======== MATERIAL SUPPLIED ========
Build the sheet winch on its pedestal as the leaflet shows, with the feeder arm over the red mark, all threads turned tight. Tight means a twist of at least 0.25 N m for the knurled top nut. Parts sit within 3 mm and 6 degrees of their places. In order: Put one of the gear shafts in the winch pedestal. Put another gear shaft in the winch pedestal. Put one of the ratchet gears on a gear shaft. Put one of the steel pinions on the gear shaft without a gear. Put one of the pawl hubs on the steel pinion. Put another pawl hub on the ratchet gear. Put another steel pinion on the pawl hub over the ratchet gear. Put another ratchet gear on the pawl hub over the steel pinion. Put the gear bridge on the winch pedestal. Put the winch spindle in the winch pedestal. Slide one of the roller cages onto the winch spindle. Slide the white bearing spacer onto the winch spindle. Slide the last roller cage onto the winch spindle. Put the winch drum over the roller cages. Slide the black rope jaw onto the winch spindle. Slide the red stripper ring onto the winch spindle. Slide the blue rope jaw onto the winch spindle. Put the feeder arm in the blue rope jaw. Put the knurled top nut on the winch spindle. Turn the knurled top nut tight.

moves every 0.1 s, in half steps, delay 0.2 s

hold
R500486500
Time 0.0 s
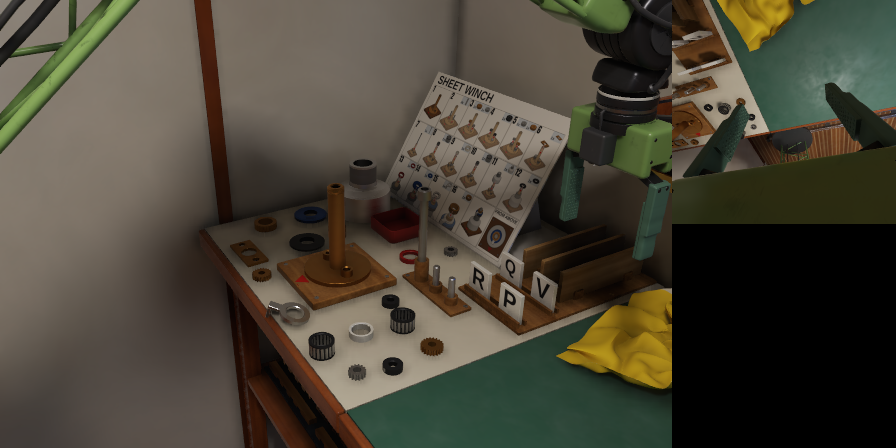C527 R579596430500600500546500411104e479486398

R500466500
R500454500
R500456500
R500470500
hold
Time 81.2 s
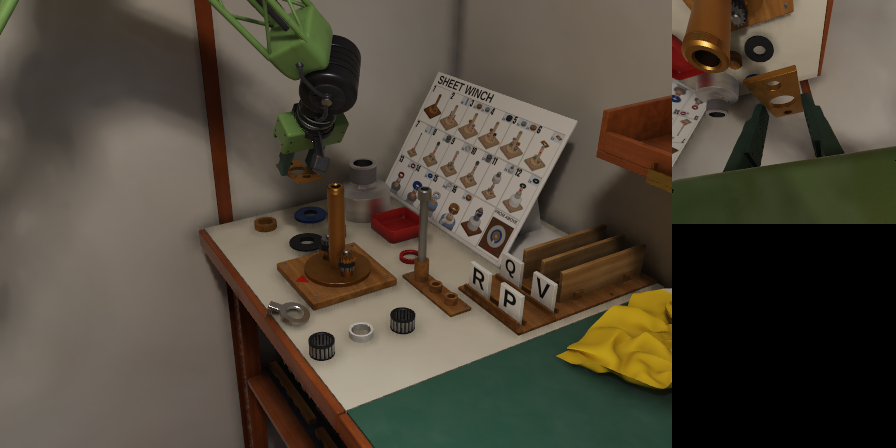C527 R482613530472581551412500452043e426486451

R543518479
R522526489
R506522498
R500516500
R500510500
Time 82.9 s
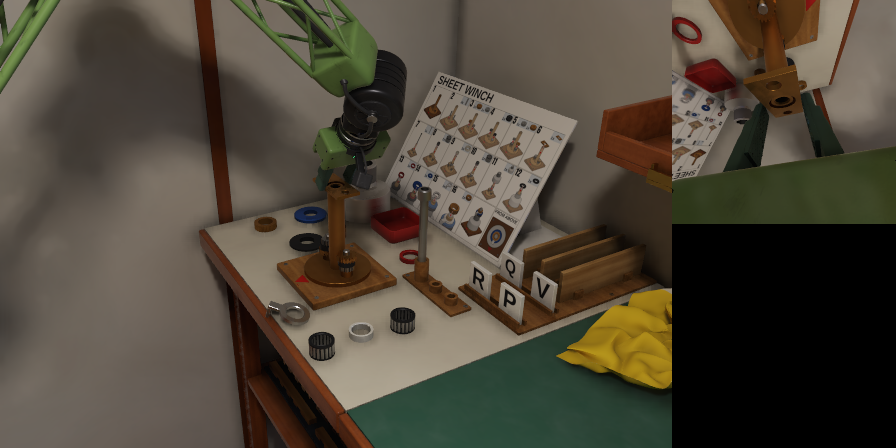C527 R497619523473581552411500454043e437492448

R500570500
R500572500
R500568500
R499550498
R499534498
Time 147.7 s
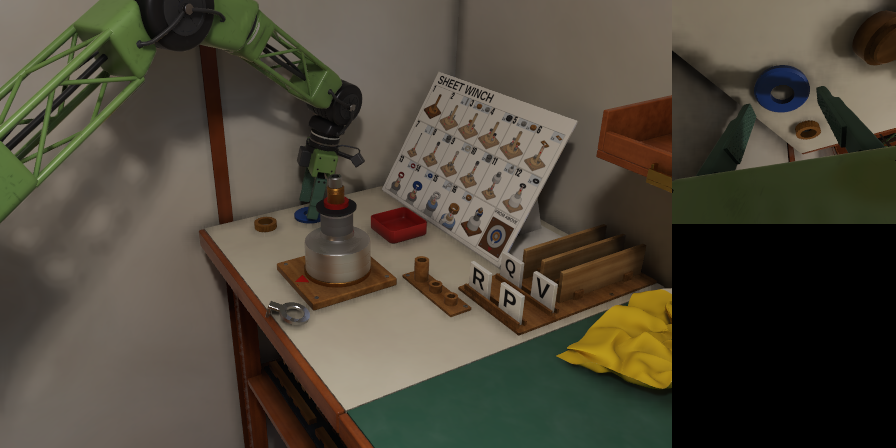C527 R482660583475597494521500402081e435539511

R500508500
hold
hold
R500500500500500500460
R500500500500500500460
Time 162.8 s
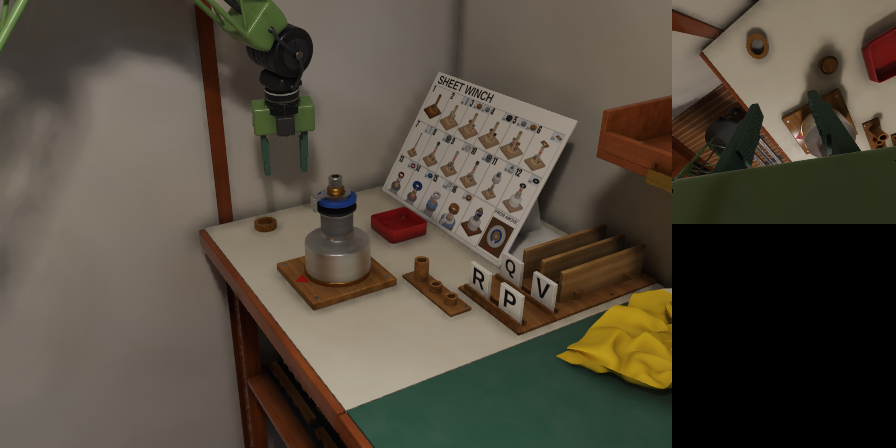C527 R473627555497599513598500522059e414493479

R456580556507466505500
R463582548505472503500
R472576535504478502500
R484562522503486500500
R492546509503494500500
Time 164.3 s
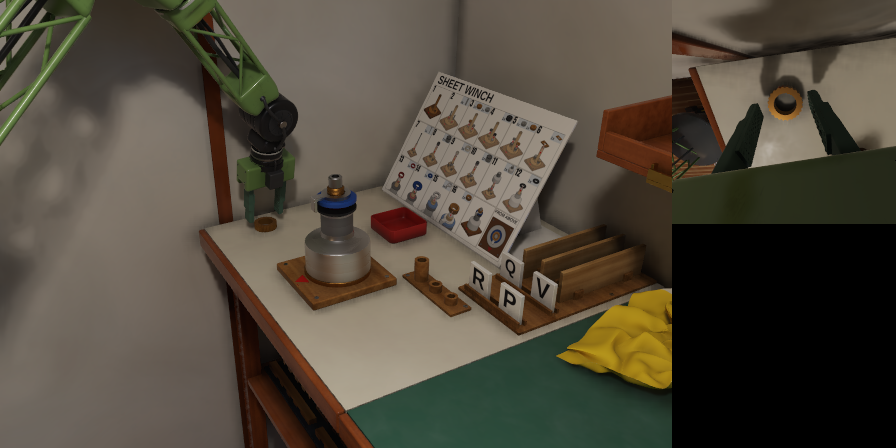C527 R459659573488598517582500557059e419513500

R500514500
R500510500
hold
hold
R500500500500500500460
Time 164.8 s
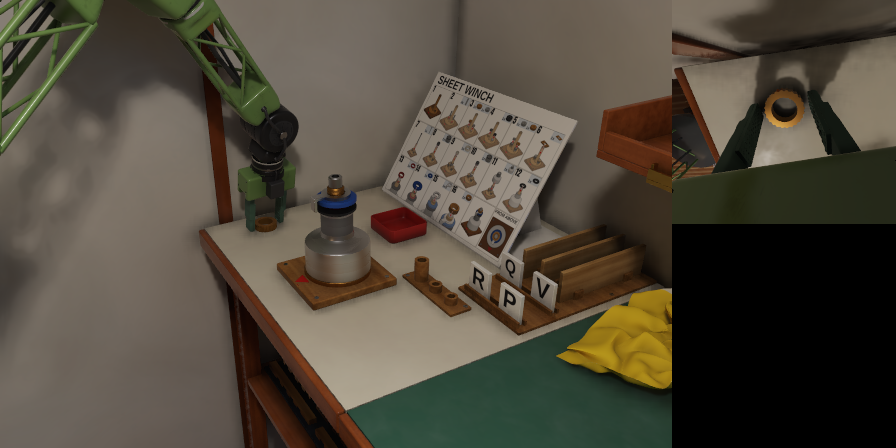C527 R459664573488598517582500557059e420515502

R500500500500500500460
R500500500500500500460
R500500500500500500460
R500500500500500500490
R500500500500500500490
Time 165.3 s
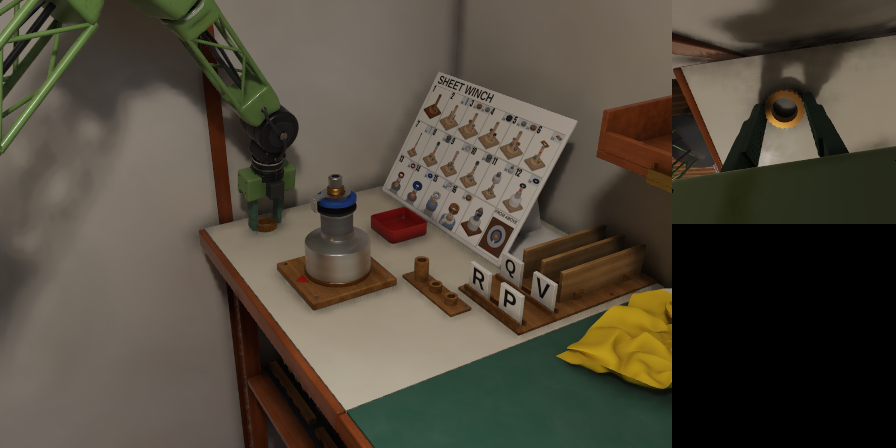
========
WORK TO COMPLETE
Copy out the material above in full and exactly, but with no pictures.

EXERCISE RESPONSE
Build the sheet winch on its pedestal as the leaflet shows, with the feeder arm over the red mark, all threads turned tight. Tight means a twist of at least 0.25 N m for the knurled top nut. Parts sit within 3 mm and 6 degrees of their places. In order: Put one of the gear shafts in the winch pedestal. Put another gear shaft in the winch pedestal. Put one of the ratchet gears on a gear shaft. Put one of the steel pinions on the gear shaft without a gear. Put one of the pawl hubs on the steel pinion. Put another pawl hub on the ratchet gear. Put another steel pinion on the pawl hub over the ratchet gear. Put another ratchet gear on the pawl hub over the steel pinion. Put the gear bridge on the winch pedestal. Put the winch spindle in the winch pedestal. Slide one of the roller cages onto the winch spindle. Slide the white bearing spacer onto the winch spindle. Slide the last roller cage onto the winch spindle. Put the winch drum over the roller cages. Slide the black rope jaw onto the winch spindle. Slide the red stripper ring onto the winch spindle. Slide the blue rope jaw onto the winch spindle. Put the feeder arm in the blue rope jaw. Put the knurled top nut on the winch spindle. Turn the knurled top nut tight.

moves every 0.1 s, in half steps, delay 0.2 s

hold
R500486500
Time 0.0 s
C527 R579596430500600500546500411104e479486398

R500466500
R500454500
R500456500
R500470500
hold
Time 81.2 s
C527 R482613530472581551412500452043e426486451

R543518479
R522526489
R506522498
R500516500
R500510500
Time 82.9 s
C527 R497619523473581552411500454043e437492448

R500570500
R500572500
R500568500
R499550498
R499534498
Time 147.7 s
C527 R482660583475597494521500402081e435539511

R500508500
hold
hold
R500500500500500500460
R500500500500500500460
Time 162.8 s
C527 R473627555497599513598500522059e414493479

R456580556507466505500
R463582548505472503500
R472576535504478502500
R484562522503486500500
R492546509503494500500
Time 164.3 s
C527 R459659573488598517582500557059e419513500

R500514500
R500510500
hold
hold
R500500500500500500460
Time 164.8 s
C527 R459664573488598517582500557059e420515502

R500500500500500500460
R500500500500500500460
R500500500500500500460
R500500500500500500490
R500500500500500500490
Time 165.3 s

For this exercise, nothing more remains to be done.